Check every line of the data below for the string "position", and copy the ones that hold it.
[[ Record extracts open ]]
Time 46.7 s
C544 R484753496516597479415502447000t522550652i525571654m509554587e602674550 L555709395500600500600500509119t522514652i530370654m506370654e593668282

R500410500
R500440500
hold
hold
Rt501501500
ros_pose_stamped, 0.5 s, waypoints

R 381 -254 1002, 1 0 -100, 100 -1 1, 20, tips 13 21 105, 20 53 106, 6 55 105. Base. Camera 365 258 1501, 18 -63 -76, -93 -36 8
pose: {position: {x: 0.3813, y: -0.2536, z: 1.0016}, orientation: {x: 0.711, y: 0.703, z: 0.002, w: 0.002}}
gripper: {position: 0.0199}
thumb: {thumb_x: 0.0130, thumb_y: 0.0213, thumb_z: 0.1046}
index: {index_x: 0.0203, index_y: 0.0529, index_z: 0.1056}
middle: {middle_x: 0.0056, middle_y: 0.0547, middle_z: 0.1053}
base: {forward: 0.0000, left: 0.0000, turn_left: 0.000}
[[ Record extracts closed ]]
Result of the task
pose: {position: {x: 0.3813, y: -0.2536, z: 1.0016}, orientation: {x: 0.711, y: 0.703, z: 0.002, w: 0.002}}
gripper: {position: 0.0199}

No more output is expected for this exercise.